Postcards from the University of North Carolina

Geology 184 trip, March 1998

Page one: Owens Valley

Sunrise on the first day, from the White Mountain Research Station.

 

At the first outcrop: "Knopf's Knob", a Tertiary dike that has partially melted its host granite. Here we're looking toward the White Mountains and the Bishop Tuff (low pink outcrops). (Photo by William Hoyt)

Interlayered tephra and lacustrine sediments outside Long Valley caldera.

 

 

Lunch on the first day, looking down into Owens River gorge at a thick section of densely welded Bishop Tuff with columnar joints. The gorge is about 300 feet deep here and is a favorite rock climbing area.

Another lunch spot, this one on a large boulder of Mt. Whitney granite. Mt. Whitney is the distant peak in the left background.

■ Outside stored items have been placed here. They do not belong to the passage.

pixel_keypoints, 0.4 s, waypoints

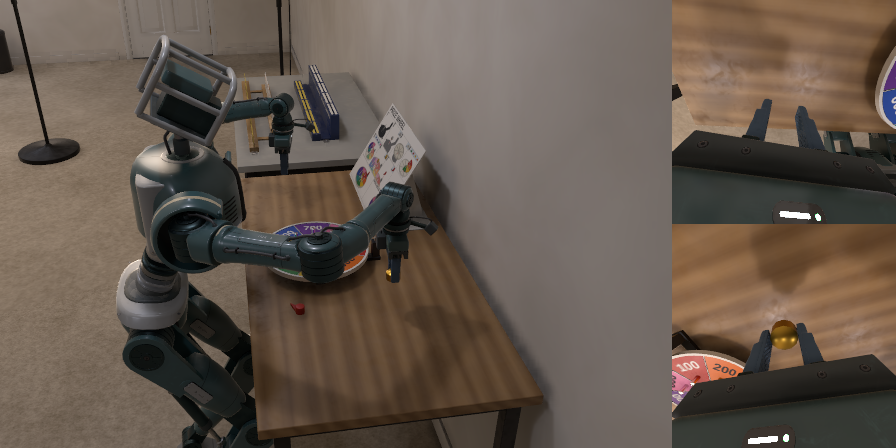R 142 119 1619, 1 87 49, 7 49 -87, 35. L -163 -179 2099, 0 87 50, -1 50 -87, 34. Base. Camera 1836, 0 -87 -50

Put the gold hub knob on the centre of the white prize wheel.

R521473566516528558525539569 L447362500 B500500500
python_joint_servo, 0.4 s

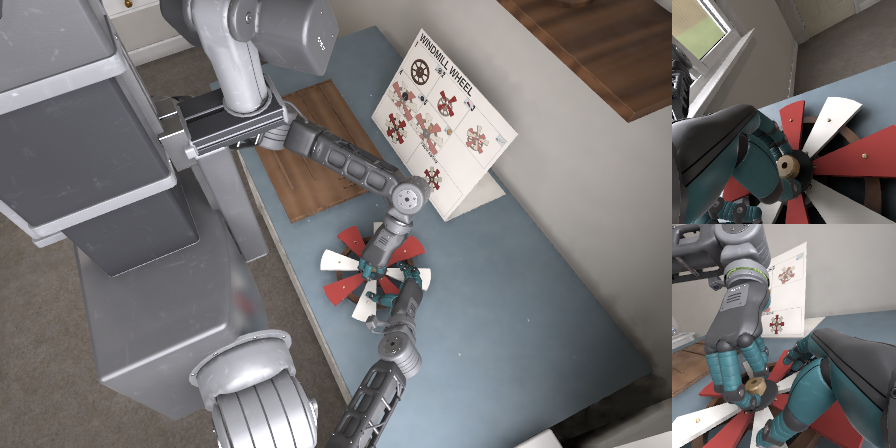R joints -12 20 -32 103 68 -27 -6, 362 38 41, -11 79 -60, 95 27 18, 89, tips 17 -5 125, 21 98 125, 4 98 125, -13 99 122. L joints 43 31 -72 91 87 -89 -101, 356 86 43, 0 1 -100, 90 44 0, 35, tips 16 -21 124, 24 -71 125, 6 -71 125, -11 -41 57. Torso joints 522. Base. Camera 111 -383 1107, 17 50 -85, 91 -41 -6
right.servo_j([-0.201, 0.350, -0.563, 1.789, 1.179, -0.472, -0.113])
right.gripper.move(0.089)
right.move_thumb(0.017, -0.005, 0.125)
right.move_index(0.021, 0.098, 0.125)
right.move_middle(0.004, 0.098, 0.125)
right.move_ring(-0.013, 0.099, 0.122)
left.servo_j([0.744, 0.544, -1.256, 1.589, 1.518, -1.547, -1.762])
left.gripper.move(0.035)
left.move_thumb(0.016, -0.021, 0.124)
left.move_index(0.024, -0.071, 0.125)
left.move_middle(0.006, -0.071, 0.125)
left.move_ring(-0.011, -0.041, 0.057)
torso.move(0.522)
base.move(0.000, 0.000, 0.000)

Environmental change: ruins of the old Bartlett chemical plant along the shores of Owens Lake. Owens Lake was a large blue saline lake until about 1915, when Los Angeles began taking water from the eastern Sierra. The lake dried up and became a playa from which salts have been extracted over the years. The day we drove to Death Valley, high winds were lofting tons of nasty saline dust from the playa.

The tufa towers at Mono Lake, another saline lake that is shrinking owing to water withdrawal.

Brake trouble gave us an extra day in Bishop, which some of us used for aerial tours of the area. This is Deep Springs playa, normally dry but full of water this El Niño year.

An aerial view of the famous Poleta Folds area, which is used for geologic mapping by dozens of colleges and universities. The blue and white band is the Upper Poleta Formation, an excellent marker unit.